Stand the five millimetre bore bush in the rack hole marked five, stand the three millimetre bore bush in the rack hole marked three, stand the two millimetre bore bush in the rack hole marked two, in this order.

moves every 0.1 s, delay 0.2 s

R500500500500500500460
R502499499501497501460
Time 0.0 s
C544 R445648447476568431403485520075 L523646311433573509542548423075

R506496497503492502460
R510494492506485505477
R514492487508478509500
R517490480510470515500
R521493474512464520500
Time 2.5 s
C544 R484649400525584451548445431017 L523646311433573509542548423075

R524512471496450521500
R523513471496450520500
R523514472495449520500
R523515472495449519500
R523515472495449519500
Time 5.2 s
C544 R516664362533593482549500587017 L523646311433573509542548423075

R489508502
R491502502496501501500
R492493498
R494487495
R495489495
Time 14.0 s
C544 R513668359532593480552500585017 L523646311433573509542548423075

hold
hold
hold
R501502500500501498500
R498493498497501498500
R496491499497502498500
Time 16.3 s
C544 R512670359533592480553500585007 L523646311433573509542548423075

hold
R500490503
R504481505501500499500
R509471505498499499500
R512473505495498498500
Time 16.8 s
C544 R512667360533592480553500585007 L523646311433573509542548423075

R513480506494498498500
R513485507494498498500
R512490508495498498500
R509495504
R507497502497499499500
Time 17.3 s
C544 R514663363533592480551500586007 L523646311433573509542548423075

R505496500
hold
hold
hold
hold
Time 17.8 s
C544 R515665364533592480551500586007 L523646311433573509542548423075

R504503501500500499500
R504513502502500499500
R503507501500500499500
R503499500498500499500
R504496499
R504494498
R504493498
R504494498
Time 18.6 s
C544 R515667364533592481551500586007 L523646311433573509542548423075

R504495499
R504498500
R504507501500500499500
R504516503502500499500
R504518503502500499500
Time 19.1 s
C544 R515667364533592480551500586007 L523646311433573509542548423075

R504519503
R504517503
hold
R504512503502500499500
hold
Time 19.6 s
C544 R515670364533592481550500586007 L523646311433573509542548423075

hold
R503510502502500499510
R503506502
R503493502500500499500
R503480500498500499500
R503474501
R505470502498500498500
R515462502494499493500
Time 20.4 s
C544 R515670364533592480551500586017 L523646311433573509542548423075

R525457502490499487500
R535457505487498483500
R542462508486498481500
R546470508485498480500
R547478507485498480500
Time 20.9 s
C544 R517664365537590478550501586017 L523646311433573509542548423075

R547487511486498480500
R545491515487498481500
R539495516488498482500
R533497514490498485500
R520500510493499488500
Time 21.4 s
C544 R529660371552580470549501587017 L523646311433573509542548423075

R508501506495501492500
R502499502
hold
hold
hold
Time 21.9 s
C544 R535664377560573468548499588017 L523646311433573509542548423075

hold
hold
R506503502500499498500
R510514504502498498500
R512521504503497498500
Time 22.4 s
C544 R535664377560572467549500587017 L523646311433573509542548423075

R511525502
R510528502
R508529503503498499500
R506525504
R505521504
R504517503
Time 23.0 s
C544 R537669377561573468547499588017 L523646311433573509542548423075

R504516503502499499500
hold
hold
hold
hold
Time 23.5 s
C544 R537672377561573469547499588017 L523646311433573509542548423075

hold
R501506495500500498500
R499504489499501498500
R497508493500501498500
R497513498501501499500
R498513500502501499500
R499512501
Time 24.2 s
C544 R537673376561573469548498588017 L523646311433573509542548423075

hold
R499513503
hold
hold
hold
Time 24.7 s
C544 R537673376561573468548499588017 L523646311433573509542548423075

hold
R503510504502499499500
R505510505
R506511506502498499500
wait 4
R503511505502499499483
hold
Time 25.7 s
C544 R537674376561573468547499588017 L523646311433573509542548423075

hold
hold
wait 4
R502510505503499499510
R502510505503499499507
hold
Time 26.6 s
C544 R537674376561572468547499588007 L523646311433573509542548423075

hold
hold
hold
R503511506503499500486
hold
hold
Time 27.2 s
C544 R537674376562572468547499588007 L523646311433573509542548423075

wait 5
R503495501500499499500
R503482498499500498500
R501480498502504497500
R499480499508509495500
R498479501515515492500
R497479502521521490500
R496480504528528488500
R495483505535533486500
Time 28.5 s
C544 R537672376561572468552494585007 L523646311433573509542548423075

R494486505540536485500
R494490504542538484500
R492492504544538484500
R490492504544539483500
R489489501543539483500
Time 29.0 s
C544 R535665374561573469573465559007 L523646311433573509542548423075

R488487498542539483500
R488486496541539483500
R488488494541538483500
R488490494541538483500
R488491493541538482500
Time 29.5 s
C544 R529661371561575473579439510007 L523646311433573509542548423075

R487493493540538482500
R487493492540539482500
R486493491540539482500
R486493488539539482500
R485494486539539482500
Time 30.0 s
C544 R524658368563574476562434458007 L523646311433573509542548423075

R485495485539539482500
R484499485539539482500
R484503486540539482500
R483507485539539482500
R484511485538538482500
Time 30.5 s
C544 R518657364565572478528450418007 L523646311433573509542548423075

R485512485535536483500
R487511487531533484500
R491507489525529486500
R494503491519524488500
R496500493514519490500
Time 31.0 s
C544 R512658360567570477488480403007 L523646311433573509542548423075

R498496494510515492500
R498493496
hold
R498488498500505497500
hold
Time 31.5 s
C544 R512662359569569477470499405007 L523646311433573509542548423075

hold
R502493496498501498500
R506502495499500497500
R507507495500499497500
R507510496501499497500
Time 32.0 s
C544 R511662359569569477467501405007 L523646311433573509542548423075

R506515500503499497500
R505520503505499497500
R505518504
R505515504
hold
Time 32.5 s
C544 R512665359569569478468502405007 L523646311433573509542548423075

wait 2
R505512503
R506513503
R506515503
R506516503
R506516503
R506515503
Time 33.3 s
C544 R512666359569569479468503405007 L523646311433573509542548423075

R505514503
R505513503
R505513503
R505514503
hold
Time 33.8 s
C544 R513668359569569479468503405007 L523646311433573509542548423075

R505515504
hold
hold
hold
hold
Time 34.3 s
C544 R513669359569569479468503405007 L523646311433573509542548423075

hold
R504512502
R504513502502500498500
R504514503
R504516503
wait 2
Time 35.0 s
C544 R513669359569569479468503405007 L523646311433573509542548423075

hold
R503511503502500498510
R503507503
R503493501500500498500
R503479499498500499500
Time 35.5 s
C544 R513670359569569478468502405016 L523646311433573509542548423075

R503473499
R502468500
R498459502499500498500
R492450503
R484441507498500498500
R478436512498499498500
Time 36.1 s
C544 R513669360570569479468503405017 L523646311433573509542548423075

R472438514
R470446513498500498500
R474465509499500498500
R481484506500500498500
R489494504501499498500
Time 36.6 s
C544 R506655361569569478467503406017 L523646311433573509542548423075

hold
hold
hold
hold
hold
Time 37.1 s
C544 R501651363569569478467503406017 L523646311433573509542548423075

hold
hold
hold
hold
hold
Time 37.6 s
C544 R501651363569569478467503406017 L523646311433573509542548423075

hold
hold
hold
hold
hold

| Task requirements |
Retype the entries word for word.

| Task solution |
Stand the five millimetre bore bush in the rack hole marked five, stand the three millimetre bore bush in the rack hole marked three, stand the two millimetre bore bush in the rack hole marked two, in this order.

moves every 0.1 s, delay 0.2 s

R500500500500500500460
R502499499501497501460
Time 0.0 s
C544 R445648447476568431403485520075 L523646311433573509542548423075

R506496497503492502460
R510494492506485505477
R514492487508478509500
R517490480510470515500
R521493474512464520500
Time 2.5 s
C544 R484649400525584451548445431017 L523646311433573509542548423075

R524512471496450521500
R523513471496450520500
R523514472495449520500
R523515472495449519500
R523515472495449519500
Time 5.2 s
C544 R516664362533593482549500587017 L523646311433573509542548423075

R489508502
R491502502496501501500
R492493498
R494487495
R495489495
Time 14.0 s
C544 R513668359532593480552500585017 L523646311433573509542548423075

hold
hold
hold
R501502500500501498500
R498493498497501498500
R496491499497502498500
Time 16.3 s
C544 R512670359533592480553500585007 L523646311433573509542548423075

hold
R500490503
R504481505501500499500
R509471505498499499500
R512473505495498498500
Time 16.8 s
C544 R512667360533592480553500585007 L523646311433573509542548423075

R513480506494498498500
R513485507494498498500
R512490508495498498500
R509495504
R507497502497499499500
Time 17.3 s
C544 R514663363533592480551500586007 L523646311433573509542548423075

R505496500
hold
hold
hold
hold
Time 17.8 s
C544 R515665364533592480551500586007 L523646311433573509542548423075

R504503501500500499500
R504513502502500499500
R503507501500500499500
R503499500498500499500
R504496499
R504494498
R504493498
R504494498
Time 18.6 s
C544 R515667364533592481551500586007 L523646311433573509542548423075

R504495499
R504498500
R504507501500500499500
R504516503502500499500
R504518503502500499500
Time 19.1 s
C544 R515667364533592480551500586007 L523646311433573509542548423075

R504519503
R504517503
hold
R504512503502500499500
hold
Time 19.6 s
C544 R515670364533592481550500586007 L523646311433573509542548423075

hold
R503510502502500499510
R503506502
R503493502500500499500
R503480500498500499500
R503474501
R505470502498500498500
R515462502494499493500
Time 20.4 s
C544 R515670364533592480551500586017 L523646311433573509542548423075

R525457502490499487500
R535457505487498483500
R542462508486498481500
R546470508485498480500
R547478507485498480500
Time 20.9 s
C544 R517664365537590478550501586017 L523646311433573509542548423075

R547487511486498480500
R545491515487498481500
R539495516488498482500
R533497514490498485500
R520500510493499488500
Time 21.4 s
C544 R529660371552580470549501587017 L523646311433573509542548423075

R508501506495501492500
R502499502
hold
hold
hold
Time 21.9 s
C544 R535664377560573468548499588017 L523646311433573509542548423075

hold
hold
R506503502500499498500
R510514504502498498500
R512521504503497498500
Time 22.4 s
C544 R535664377560572467549500587017 L523646311433573509542548423075

R511525502
R510528502
R508529503503498499500
R506525504
R505521504
R504517503
Time 23.0 s
C544 R537669377561573468547499588017 L523646311433573509542548423075

R504516503502499499500
hold
hold
hold
hold
Time 23.5 s
C544 R537672377561573469547499588017 L523646311433573509542548423075

hold
R501506495500500498500
R499504489499501498500
R497508493500501498500
R497513498501501499500
R498513500502501499500
R499512501
Time 24.2 s
C544 R537673376561573469548498588017 L523646311433573509542548423075

hold
R499513503
hold
hold
hold
Time 24.7 s
C544 R537673376561573468548499588017 L523646311433573509542548423075

hold
R503510504502499499500
R505510505
R506511506502498499500
wait 4
R503511505502499499483
hold
Time 25.7 s
C544 R537674376561573468547499588017 L523646311433573509542548423075

hold
hold
wait 4
R502510505503499499510
R502510505503499499507
hold
Time 26.6 s
C544 R537674376561572468547499588007 L523646311433573509542548423075

hold
hold
hold
R503511506503499500486
hold
hold
Time 27.2 s
C544 R537674376562572468547499588007 L523646311433573509542548423075

wait 5
R503495501500499499500
R503482498499500498500
R501480498502504497500
R499480499508509495500
R498479501515515492500
R497479502521521490500
R496480504528528488500
R495483505535533486500
Time 28.5 s
C544 R537672376561572468552494585007 L523646311433573509542548423075

R494486505540536485500
R494490504542538484500
R492492504544538484500
R490492504544539483500
R489489501543539483500
Time 29.0 s
C544 R535665374561573469573465559007 L523646311433573509542548423075

R488487498542539483500
R488486496541539483500
R488488494541538483500
R488490494541538483500
R488491493541538482500
Time 29.5 s
C544 R529661371561575473579439510007 L523646311433573509542548423075

R487493493540538482500
R487493492540539482500
R486493491540539482500
R486493488539539482500
R485494486539539482500
Time 30.0 s
C544 R524658368563574476562434458007 L523646311433573509542548423075

R485495485539539482500
R484499485539539482500
R484503486540539482500
R483507485539539482500
R484511485538538482500
Time 30.5 s
C544 R518657364565572478528450418007 L523646311433573509542548423075

R485512485535536483500
R487511487531533484500
R491507489525529486500
R494503491519524488500
R496500493514519490500
Time 31.0 s
C544 R512658360567570477488480403007 L523646311433573509542548423075

R498496494510515492500
R498493496
hold
R498488498500505497500
hold
Time 31.5 s
C544 R512662359569569477470499405007 L523646311433573509542548423075

hold
R502493496498501498500
R506502495499500497500
R507507495500499497500
R507510496501499497500
Time 32.0 s
C544 R511662359569569477467501405007 L523646311433573509542548423075

R506515500503499497500
R505520503505499497500
R505518504
R505515504
hold
Time 32.5 s
C544 R512665359569569478468502405007 L523646311433573509542548423075

wait 2
R505512503
R506513503
R506515503
R506516503
R506516503
R506515503
Time 33.3 s
C544 R512666359569569479468503405007 L523646311433573509542548423075

R505514503
R505513503
R505513503
R505514503
hold
Time 33.8 s
C544 R513668359569569479468503405007 L523646311433573509542548423075

R505515504
hold
hold
hold
hold
Time 34.3 s
C544 R513669359569569479468503405007 L523646311433573509542548423075

hold
R504512502
R504513502502500498500
R504514503
R504516503
wait 2
Time 35.0 s
C544 R513669359569569479468503405007 L523646311433573509542548423075

hold
R503511503502500498510
R503507503
R503493501500500498500
R503479499498500499500
Time 35.5 s
C544 R513670359569569478468502405016 L523646311433573509542548423075

R503473499
R502468500
R498459502499500498500
R492450503
R484441507498500498500
R478436512498499498500
Time 36.1 s
C544 R513669360570569479468503405017 L523646311433573509542548423075

R472438514
R470446513498500498500
R474465509499500498500
R481484506500500498500
R489494504501499498500
Time 36.6 s
C544 R506655361569569478467503406017 L523646311433573509542548423075

hold
hold
hold
hold
hold
Time 37.1 s
C544 R501651363569569478467503406017 L523646311433573509542548423075

hold
hold
hold
hold
hold
Time 37.6 s
C544 R501651363569569478467503406017 L523646311433573509542548423075

hold
hold
hold
hold
hold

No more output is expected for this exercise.